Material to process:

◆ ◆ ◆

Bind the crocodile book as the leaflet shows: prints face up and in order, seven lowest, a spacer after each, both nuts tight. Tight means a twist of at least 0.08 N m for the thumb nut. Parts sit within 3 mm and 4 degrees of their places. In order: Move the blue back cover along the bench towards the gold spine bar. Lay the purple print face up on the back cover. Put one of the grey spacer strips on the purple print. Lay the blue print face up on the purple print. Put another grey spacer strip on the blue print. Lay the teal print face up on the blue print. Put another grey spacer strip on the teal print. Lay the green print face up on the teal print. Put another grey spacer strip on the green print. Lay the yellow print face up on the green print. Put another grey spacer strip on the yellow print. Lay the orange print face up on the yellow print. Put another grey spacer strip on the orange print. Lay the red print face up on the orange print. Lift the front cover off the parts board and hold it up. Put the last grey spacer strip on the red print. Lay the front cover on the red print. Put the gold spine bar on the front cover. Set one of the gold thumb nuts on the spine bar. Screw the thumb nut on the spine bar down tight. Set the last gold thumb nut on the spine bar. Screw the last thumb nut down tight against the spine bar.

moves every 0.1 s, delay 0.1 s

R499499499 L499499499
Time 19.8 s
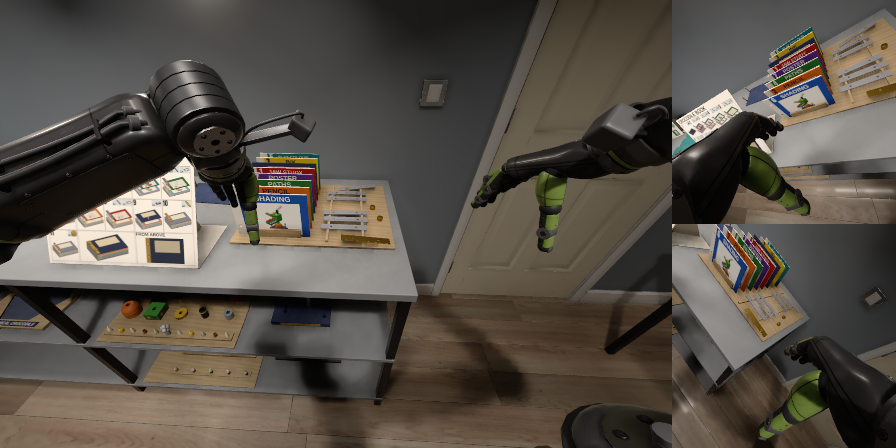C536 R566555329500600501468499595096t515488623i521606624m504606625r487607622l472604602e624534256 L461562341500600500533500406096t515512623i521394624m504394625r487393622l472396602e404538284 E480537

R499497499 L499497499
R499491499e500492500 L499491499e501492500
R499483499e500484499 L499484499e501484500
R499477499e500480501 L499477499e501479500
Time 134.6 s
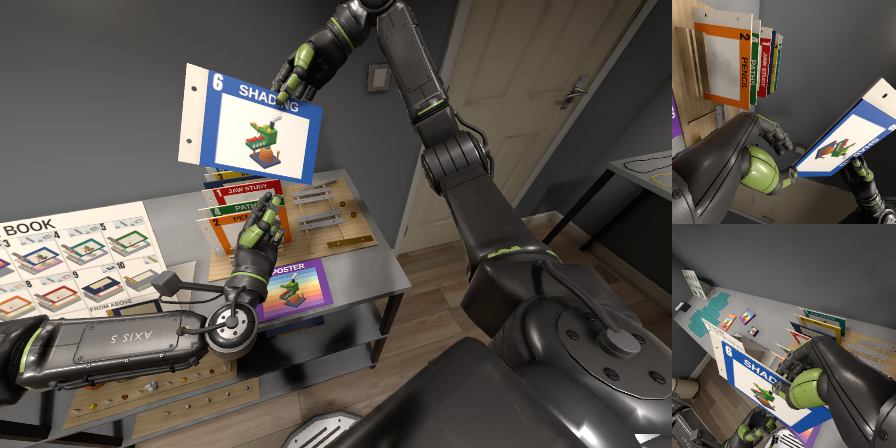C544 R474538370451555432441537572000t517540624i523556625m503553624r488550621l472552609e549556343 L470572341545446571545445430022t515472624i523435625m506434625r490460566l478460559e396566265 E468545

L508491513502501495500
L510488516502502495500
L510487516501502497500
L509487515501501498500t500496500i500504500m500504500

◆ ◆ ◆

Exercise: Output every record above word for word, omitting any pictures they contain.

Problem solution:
Bind the crocodile book as the leaflet shows: prints face up and in order, seven lowest, a spacer after each, both nuts tight. Tight means a twist of at least 0.08 N m for the thumb nut. Parts sit within 3 mm and 4 degrees of their places. In order: Move the blue back cover along the bench towards the gold spine bar. Lay the purple print face up on the back cover. Put one of the grey spacer strips on the purple print. Lay the blue print face up on the purple print. Put another grey spacer strip on the blue print. Lay the teal print face up on the blue print. Put another grey spacer strip on the teal print. Lay the green print face up on the teal print. Put another grey spacer strip on the green print. Lay the yellow print face up on the green print. Put another grey spacer strip on the yellow print. Lay the orange print face up on the yellow print. Put another grey spacer strip on the orange print. Lay the red print face up on the orange print. Lift the front cover off the parts board and hold it up. Put the last grey spacer strip on the red print. Lay the front cover on the red print. Put the gold spine bar on the front cover. Set one of the gold thumb nuts on the spine bar. Screw the thumb nut on the spine bar down tight. Set the last gold thumb nut on the spine bar. Screw the last thumb nut down tight against the spine bar.

moves every 0.1 s, delay 0.1 s

R499499499 L499499499
Time 19.8 s
C536 R566555329500600501468499595096t515488623i521606624m504606625r487607622l472604602e624534256 L461562341500600500533500406096t515512623i521394624m504394625r487393622l472396602e404538284 E480537

R499497499 L499497499
R499491499e500492500 L499491499e501492500
R499483499e500484499 L499484499e501484500
R499477499e500480501 L499477499e501479500
Time 134.6 s
C544 R474538370451555432441537572000t517540624i523556625m503553624r488550621l472552609e549556343 L470572341545446571545445430022t515472624i523435625m506434625r490460566l478460559e396566265 E468545

L508491513502501495500
L510488516502502495500
L510487516501502497500
L509487515501501498500t500496500i500504500m500504500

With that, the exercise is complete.